This startup is working on multiple products and may be building a core router with 960 Gbit/s of capacity

August 7, 2002

5 Min Read
Procket's Strategy Taking Shape

Startup Procket Networks Inc. is known for holding its cards tightly to its chest, but Light Reading has managed to gather some new details about its strategy and specifics about its products.

First, the product strategy. The company is not focused on building either an edge routing product nor a core router, company sources say. It now plans to introduce an entire suite of routing products, says Ron Young, chief marketing officer for Procket. This is a shift from the company’s original plan, which was believed to center on building a high-end core router to compete against Cisco Systems Inc. (Nasdaq: CSCO), Juniper Networks Inc. (Nasdaq: JNPR), Avici Systems Inc. (Nasdaq: AVCI; Frankfurt: BVC7) and the half-dozen other startups going after this market.
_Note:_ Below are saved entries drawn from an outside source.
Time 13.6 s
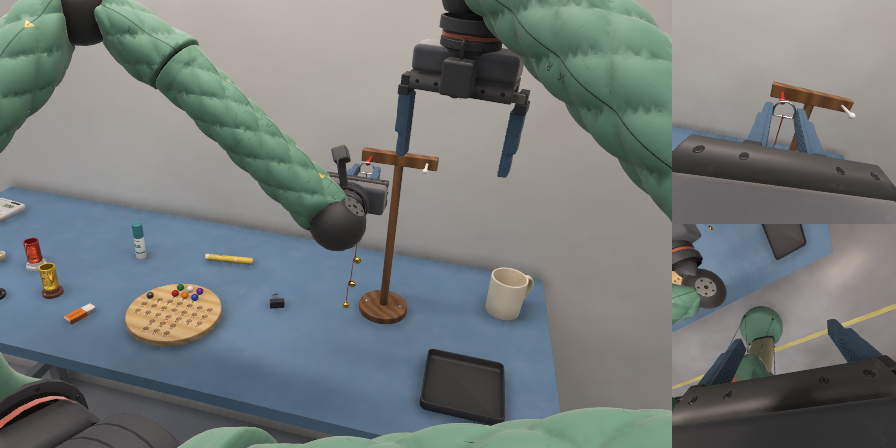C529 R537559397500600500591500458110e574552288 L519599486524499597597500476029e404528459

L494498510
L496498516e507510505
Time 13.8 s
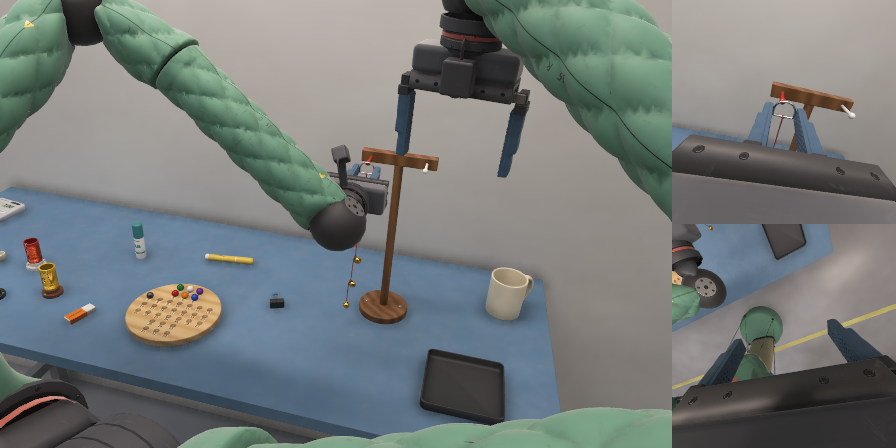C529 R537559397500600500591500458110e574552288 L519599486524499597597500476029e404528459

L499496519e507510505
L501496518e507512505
“The company was originally aiming narrowly at one product category,” says Young, who wouldn’t reveal specifically which product categories the company is currently targeting. “Now there is a family of products. Why do it this way? If you put this much energy into developing a technology, you should be able to leverage it across multiple revenue streams.”

Former employees say the cornerstone of the product line is a 12-slot core router chassis that uses highly dense, scaleable chipsets custom-built by IBM Corp. (NYSE: IBM). This box will offer 960 Gbit/s of capacity (480 Gbit/s in and 480 Gbit/s out) in half a telecom rack.
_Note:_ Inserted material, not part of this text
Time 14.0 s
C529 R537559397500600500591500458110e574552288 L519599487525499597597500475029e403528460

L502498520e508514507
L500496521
If this is true, the new Procket core router represents a leap in density from currently available Cisco and Juniper gear. Juniper’s T640, currently the highest-capacity core router on the market, supports 640 Gbit/s of capacity in half a rack (see Juniper Goes Terabit With the T640). Cisco’s GSR 12416 only supports 320 Gbit/s of capacity in one full telco rack. Juniper plans to scale its box by adding an optical matrix. Cisco supposedly has a next-generation router due out later this year called the GSR 12816, which will scale to 1.28 Tbit/s (see Cisco's Got a Terabit Router Too).

As mentioned above, Procket doesn’t plan on using this technology only in the core. It will use the same boards and chips found in the core router to build smaller boxes with less throughput and fewer line card slots.
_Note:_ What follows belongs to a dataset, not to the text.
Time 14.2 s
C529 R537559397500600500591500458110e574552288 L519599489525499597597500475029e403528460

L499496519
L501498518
So where will these boxes be used? Procket's high capacity approach looks more like something built for the core, despite the speculation from some observers that the company is building routers for the enterprise (see Procket's Got a Two-Pronged Plan ). Others say it is targeting the edge router market (see Is Procket Heading Toward the Edge?). While Cisco has been successful in addressing both enterprise and service provider needs, this is not an easy task for a small startup. And as Juniper found when it tried to storm the edge-router market with its M10 and M5 products, it’s not always easy to scale down a core router to address the edge.

Juniper’s M10 and M5 edge routers were based on the same technology found in its flagship M40 router. But edge routers require a different set of software features. As a result, Juniper bought Unisphere Networks for its ERX edge routing product (see Juniper Nabs Unisphere for $740M).

“I don’t consider Procket’s smaller boxes edge routers,” says one former Procket engineer who was part of a recent company-wide layoff. “They won’t support all the fancy software features found in a true edge router.”

Where are these lower-capacity Procket routers likely to find a home? One place could be in smaller ISP networks that don’t need the capacity of the high-end product. These routers can also be used in the so-called "metro core" for aggregating traffic and feeding it onto the Internet backbone.

"They are definitely building a core box and all this talk about the edge is really about them filling out their product line," says Michael Howard, cofounder and principal analyst at Infonetics Research Inc. There are also other, less flattering, tidbits of news leaking out of the company. Just last week it had a company-wide layoff: Some reports suggest that as many as 40 people, or 15 percent of the workforce, was let go. Procket's Young admits that there was a layoff, but he says the number was much smaller than 40. He also insists that it was all part of a natural course of business, and he claims the company still has over half of the $272 million it raised from venture capital firms.

But things may not be going as smoothly as Procket officials imply. One ex-employee says that Procket’s products are behind schedule, with engineers working to fix two key problems associated with the hardware design of the box. One alleged problem is that the line cards are not hot-swappable. As a result, the company will likely offer a single blade version of its product first, says a former worker at the company. The other problem is that the boxes are not able to deliver line rate performance when all the quality of service (QOS) functions are turned on.

Young denies both of these claims.

“This is absolutely not the case,” he says. “Potential customers that are trialing the products are giving it rave reviews. We’ve actually had higher yields than we first would have guessed, and we are ahead of schedule.”

However, if these claims are true, Procket could have real problems.

“These are both serious design issues,” says David Passmore, an analyst with the Burton Group. “You have to architect a system properly from the beginning to deal both with hot-swappable components and to be able to handle processor-intensive tasks like QOS -- especially if you’re selling to the service provider market.”